— Конечно, не доносят всего и с фронта, и мы в сущности очень мало знаем из того, что там делается на самом деле.
— Ложь во спасение! А что мы могли бы сделать здесь, если бы знали всю правду? Головой об стены стукаться? Не нами начато, и не нами ведется…
— Но мы можем кончить! — вдруг сказал Ливенцев.
— Как же именно кончить?
— Забастовать!
— Это вам не университет! — улыбнулся Моняков и закрыл глаза.
— Однако университет призван на войну, — ведь мы-то с вами — университет, и таких, как мы, много в армии, и такие, как мы, вполне могут кончить войну! — горячо вдруг сказал Ливенцев.
Но Моняков спросил, не открывая глаз:
— Это вы мне тоже ложь во спасение? Нет, мне уж не нужно… потому что мне все равно.
Ливенцев постарался сделать вид, что не заметил тона, каким это сказано, и продолжал:
— Вам кажется, что война кончится только тогда, когда Вильгельма положат на обе лопатки, а это будет еще не скоро, потому что он весьма силен. Потому что в Германии стали в тринадцатом году было выработано девятнадцать миллионов тонн, в то время как в Англии — шесть, во Франции — четыре, а у нас — всего-навсего два с половиной миллиона… И как его, Вильгельма, засыплешь сталью, когда у него ее больше, чем у всех союзников? Значит, победить его хотят не количеством стали, а количеством людей. А людей у союзников гораздо больше. И люди Германии, прошедшие университеты, должны будут первые сказать: «Мы воевать не хотим!»
— Да разве эта война в человеческих масштабах затеяна? — устало сказал Моняков. — Устроена катастрофа в размерах всемирного потопа. Предприятие грандиозное, что и говорить! И как так можно ее остановить, когда есть хозяева предприятия?.. Я когда-то в цирке был. Гимнасты там свои штуки показывали, да ведь не внизу, а под самым куполом, на подвижных трапециях… Были, конечно, нервные люди среди зрителей. Кричат в голос: «Довольно! Прекратить!» Гимнасты приостановились было, ждут, когда их опустят вниз… и вдруг зычный очень голос, хозяйский: «Ра-бо-тай!..» То есть вертись, как вьюн, на такой высоте. А в случае чего, ломай кости… И гимнасты опять замелькали… Так и война эта. Что могут с нею гуманисты сделать?
— Это, конечно, так, что война затеяна в размерах, для отдельного человека непостижимых, даже для главнокомандующих, расчеты которых ведь никогда полностью не оправдываются, а иногда совсем идут прахом. Но они и не могут представить себе отдельных людей — это не их задача даже. Они имеют дело с армиями, пожалуй с корпусами: армия номер такой-то, корпус номер такой… Они даже и до дивизии не снисходят! Этими мелочами, какими-то там отрядиками в двадцать тысяч человек, должны ведать командиры корпусов, а не верховные главнокомандующие.
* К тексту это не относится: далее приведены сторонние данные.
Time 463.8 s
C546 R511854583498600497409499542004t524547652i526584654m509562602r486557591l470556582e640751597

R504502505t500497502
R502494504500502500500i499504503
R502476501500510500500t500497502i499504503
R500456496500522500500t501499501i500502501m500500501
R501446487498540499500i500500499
Вот как дешево стала цениться человеческая жизнь! Даже и к смерти людей стали гнать десятками и сотнями тысяч. Не задерживайся! Иди в ногу!.. В этом весь смысл этой войны, на мой личный взгляд: гонят в пасть миллионами, и в ногу… И все почему-то идут! Идут сами! В смертную пасть! Самое изумительное для меня лично во всей этой войне только вот это: идут сами! Во имя чего — никто не понимает, но все идут!.. Меня, признаться, всегда интересовала смерть сама по себе, но я представлял ее идущею на человека откуда-то извне. Самоубийства не в счет, и даже не в исключение из правила: беспричинных самоубийств не бывает, тоже идет на тебя откуда-то смерть — в виде бациллы, что ли, увеличенной в миллион раз… Но чтобы миллионы смертей на миллионы людей шли от других миллионов людей теперь, в двадцатом веке, — это что за нелепость такая! И разве у меня, человека, не могут найтись слова, понятные всем людям?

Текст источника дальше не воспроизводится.